Note: In this model, the discreet horizontal/waterfall stages of content production (development, pre-production, photography, post-production) that Hollywood uses shift to a vertical/agile workflow. As such, the allocation of sunk costs shift too. For more information on this topic, see our previous blog here.

Web3 in the Metaverse is a very different beast than the NFT craze of 2021 and 2022, where utility was primarily confined to a token granting certain perks to the owner, like privileged access to special live events or some secret web3 ‘alpha’.

Just like in games, utility in the Metaverse should first and foremost be about fun.

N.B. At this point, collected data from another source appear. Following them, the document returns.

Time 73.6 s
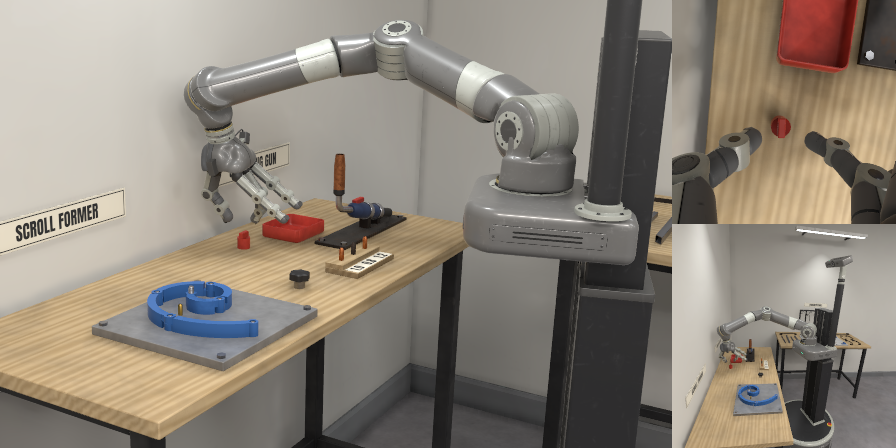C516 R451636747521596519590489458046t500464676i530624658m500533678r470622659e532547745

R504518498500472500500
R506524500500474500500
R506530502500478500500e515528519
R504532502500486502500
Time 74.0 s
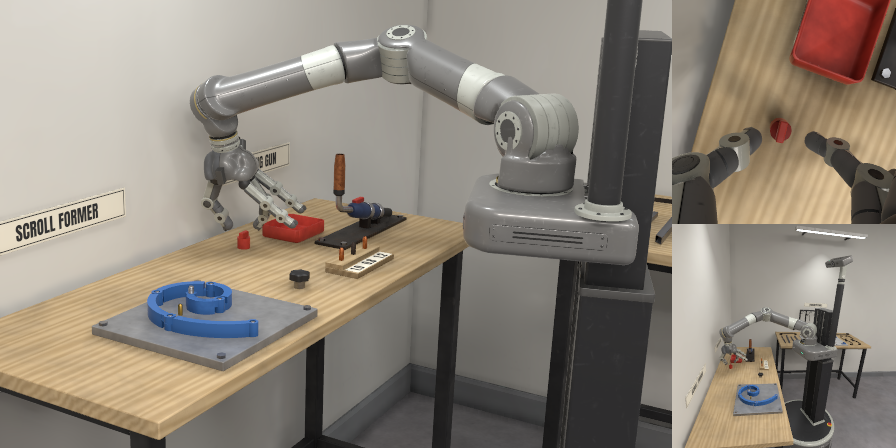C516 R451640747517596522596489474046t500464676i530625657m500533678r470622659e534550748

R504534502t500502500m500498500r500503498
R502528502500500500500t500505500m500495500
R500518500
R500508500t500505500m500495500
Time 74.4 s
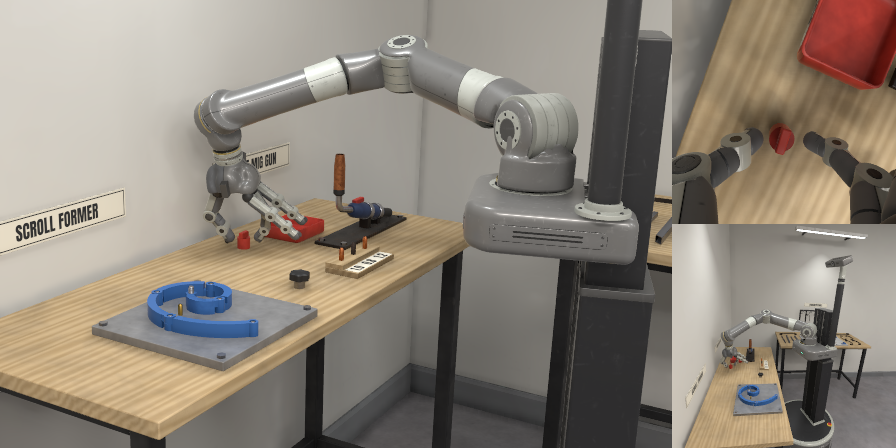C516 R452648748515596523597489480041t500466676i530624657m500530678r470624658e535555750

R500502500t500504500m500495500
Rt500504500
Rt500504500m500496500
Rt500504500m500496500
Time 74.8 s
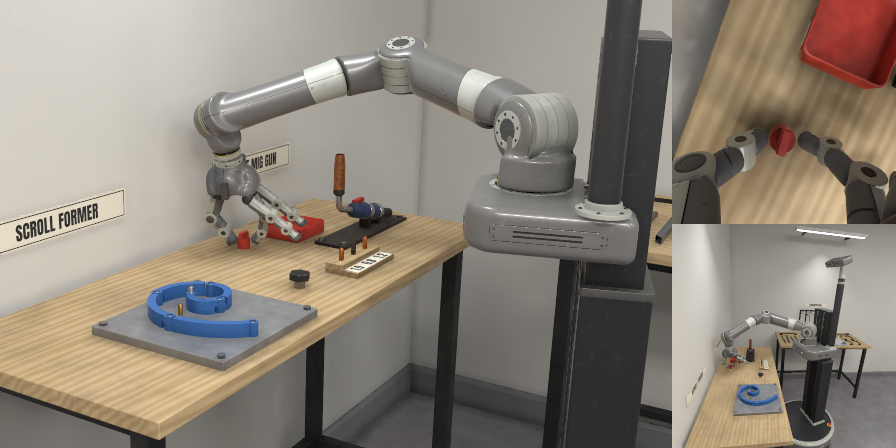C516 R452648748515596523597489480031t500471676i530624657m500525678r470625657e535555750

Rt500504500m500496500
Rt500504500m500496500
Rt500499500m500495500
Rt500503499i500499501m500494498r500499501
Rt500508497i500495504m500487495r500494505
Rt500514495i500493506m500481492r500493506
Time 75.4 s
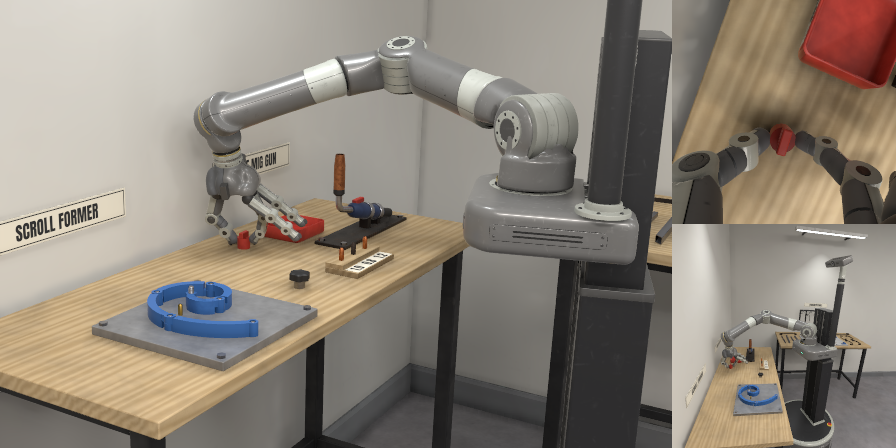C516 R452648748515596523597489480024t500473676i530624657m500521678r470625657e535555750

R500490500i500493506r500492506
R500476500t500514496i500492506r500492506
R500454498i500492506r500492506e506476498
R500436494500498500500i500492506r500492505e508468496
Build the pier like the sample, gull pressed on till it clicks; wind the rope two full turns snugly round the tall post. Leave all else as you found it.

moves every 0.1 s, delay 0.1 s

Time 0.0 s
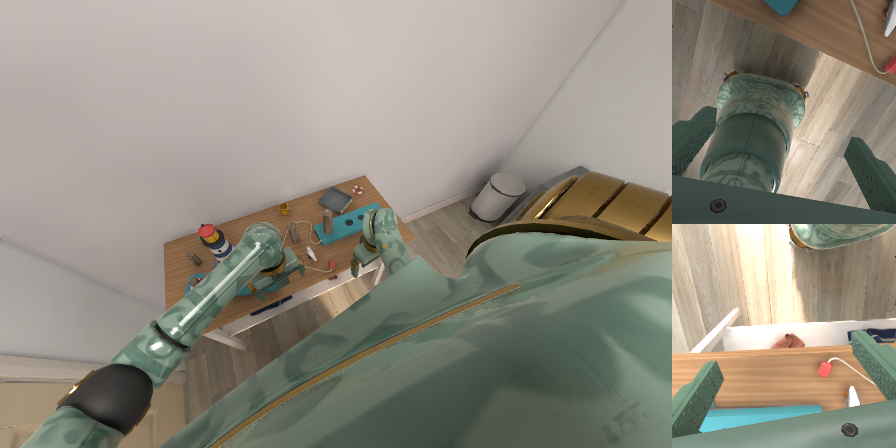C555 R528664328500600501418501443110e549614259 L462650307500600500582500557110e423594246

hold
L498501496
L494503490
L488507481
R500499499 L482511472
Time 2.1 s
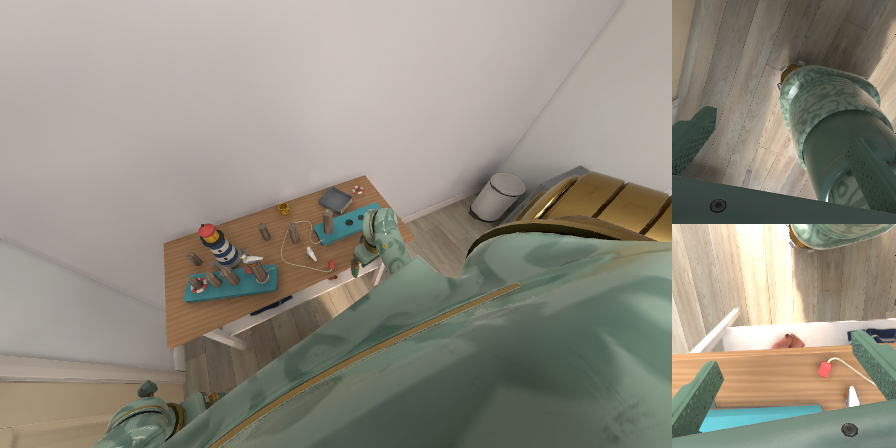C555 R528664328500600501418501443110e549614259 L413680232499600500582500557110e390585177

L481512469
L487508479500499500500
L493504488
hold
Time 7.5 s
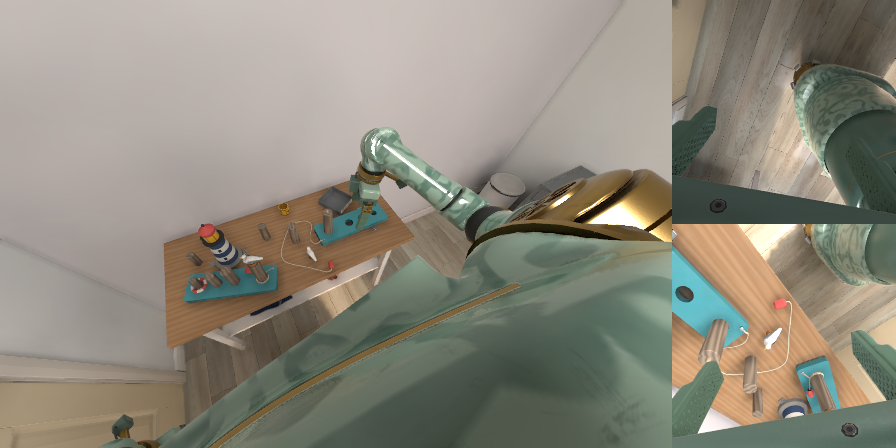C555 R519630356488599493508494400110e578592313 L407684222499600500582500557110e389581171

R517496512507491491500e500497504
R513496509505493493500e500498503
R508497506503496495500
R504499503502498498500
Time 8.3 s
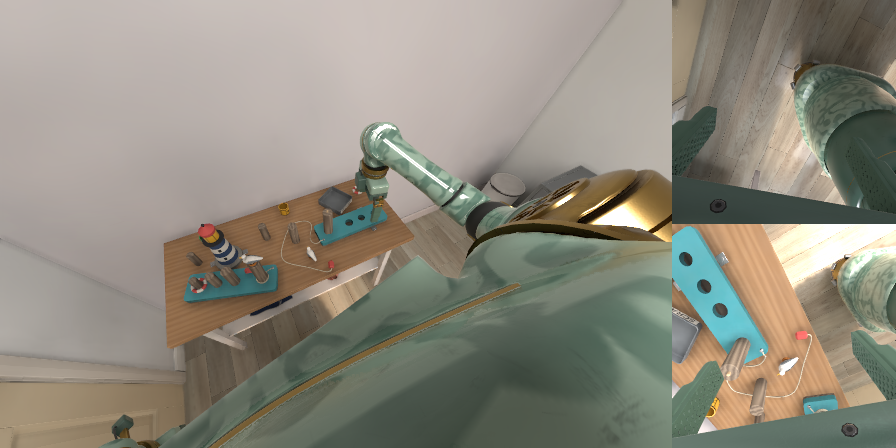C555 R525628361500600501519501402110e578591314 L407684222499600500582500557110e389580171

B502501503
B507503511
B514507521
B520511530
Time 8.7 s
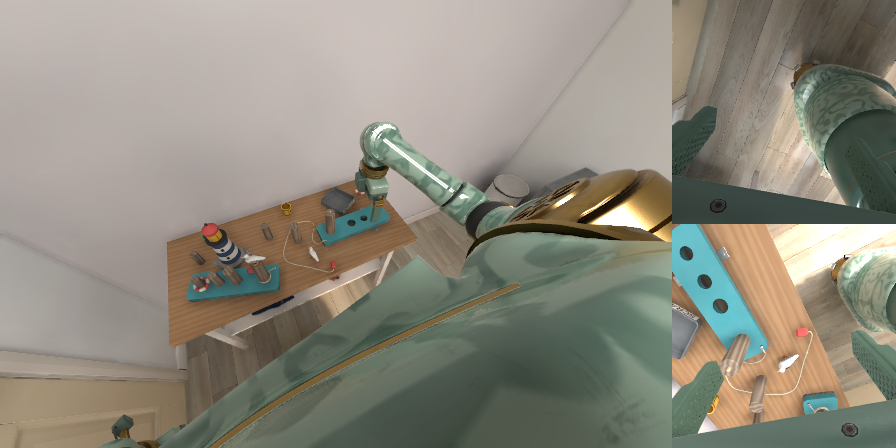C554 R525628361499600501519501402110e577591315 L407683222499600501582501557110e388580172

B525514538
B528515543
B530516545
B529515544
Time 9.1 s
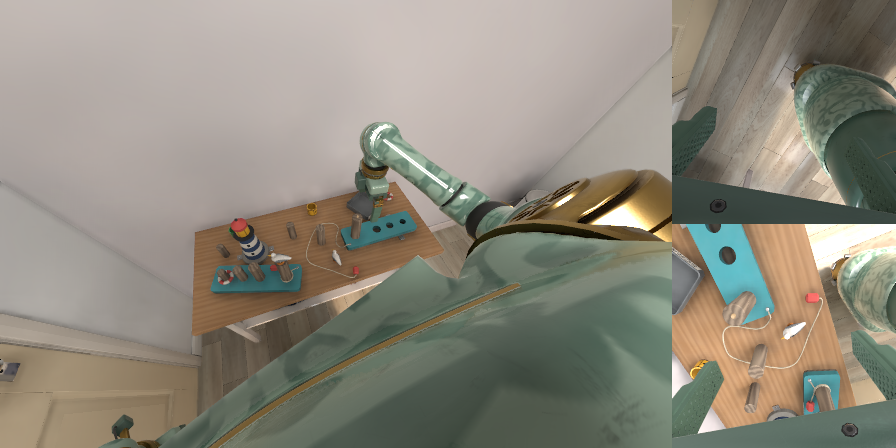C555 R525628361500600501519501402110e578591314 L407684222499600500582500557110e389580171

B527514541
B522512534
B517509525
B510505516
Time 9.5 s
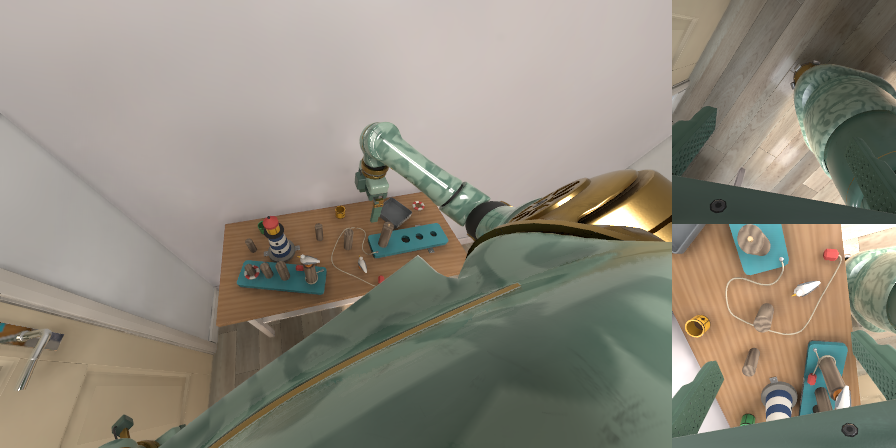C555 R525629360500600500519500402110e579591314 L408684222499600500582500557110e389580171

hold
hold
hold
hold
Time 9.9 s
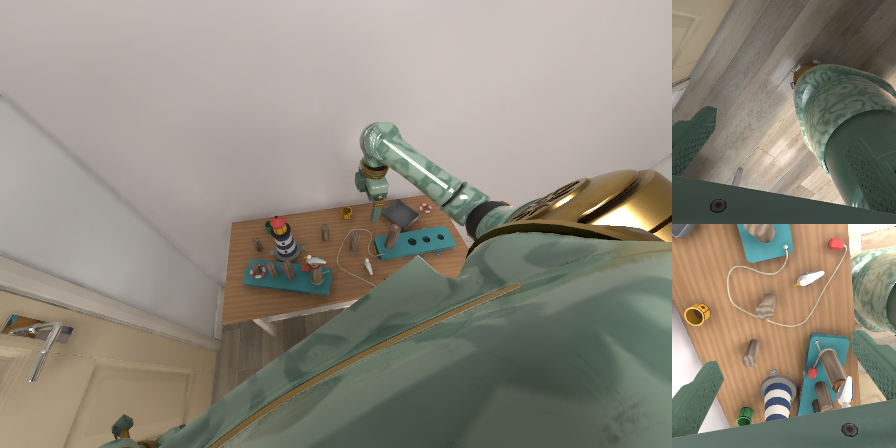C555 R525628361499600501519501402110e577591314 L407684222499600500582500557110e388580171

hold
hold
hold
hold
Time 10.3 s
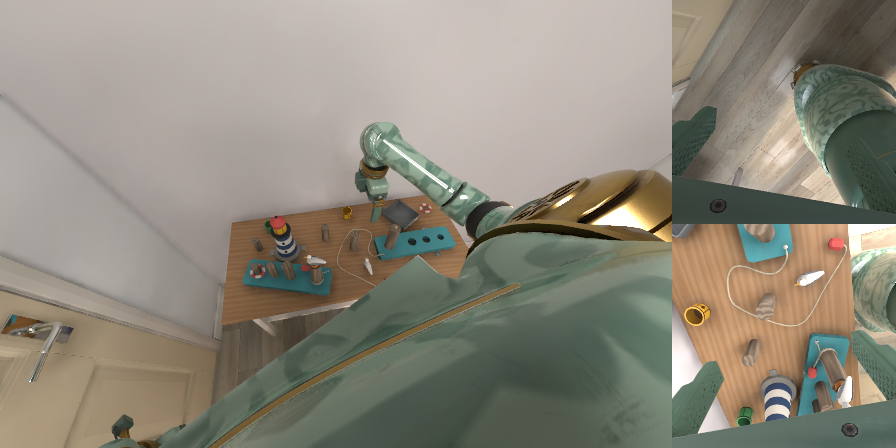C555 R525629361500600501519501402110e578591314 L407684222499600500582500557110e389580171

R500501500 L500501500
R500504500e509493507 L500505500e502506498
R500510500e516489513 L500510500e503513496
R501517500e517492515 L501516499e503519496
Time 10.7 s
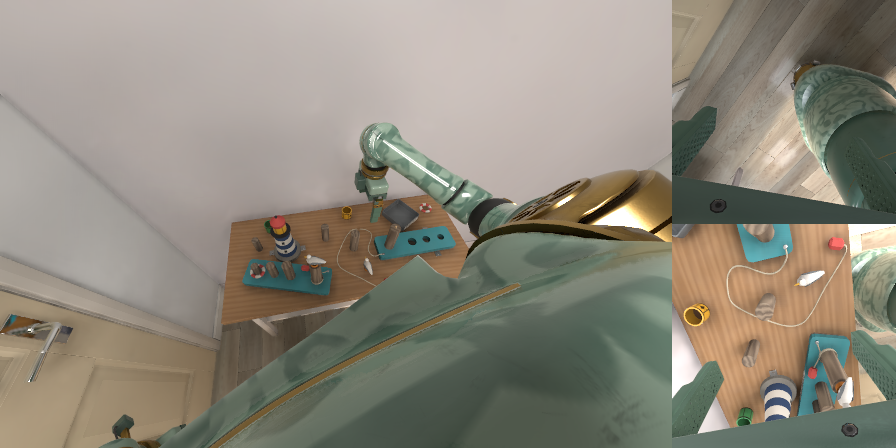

Imagine a major Hollywood studio that is developing a new 3D movie. Since this studio planned ahead, every asset (avatars, environments, props, etc.) it creates for that movie can be deployed by fans across realities and devices.

Since each asset is game-ready, VTube-ready, and ownable, every person who purchases an avatar from that storyworld can both play it in an open world game and use it to live stream on social platforms.

All this UGC activity is of course free marketing. But it doesn’t have to stop there.

Using their own VTubers, like Hololive does, and virtual production workflows, studios can create short-form narrative content to drive storylines and prime the community ahead of the release of the movie. In this sense, the studio (the prime content creator) is the tip of the narrative spear, always out in front of the community, driving the narrative forward.

This gives the community the sturdy narrative trunk it needs to develop new narrative branches.

And this all circles back to VTubing and self expression. Being able to both identify as a character from your favorite storyworld and then express yourself as that avatar in any digital context you want is a huge unlock for fans.

There are millions of Harry Potter fans across the globe, many of whom not only strongly identify with the Wizarding World but also derive significant meaning from that shared identity. How many of these fans, then, would jump at the chance to actually become a wizard?

The #OpenMetaverse is a parallel world to our own. A world that is being built and evolving in real-time.

A world where one’s imagination can finally become reality.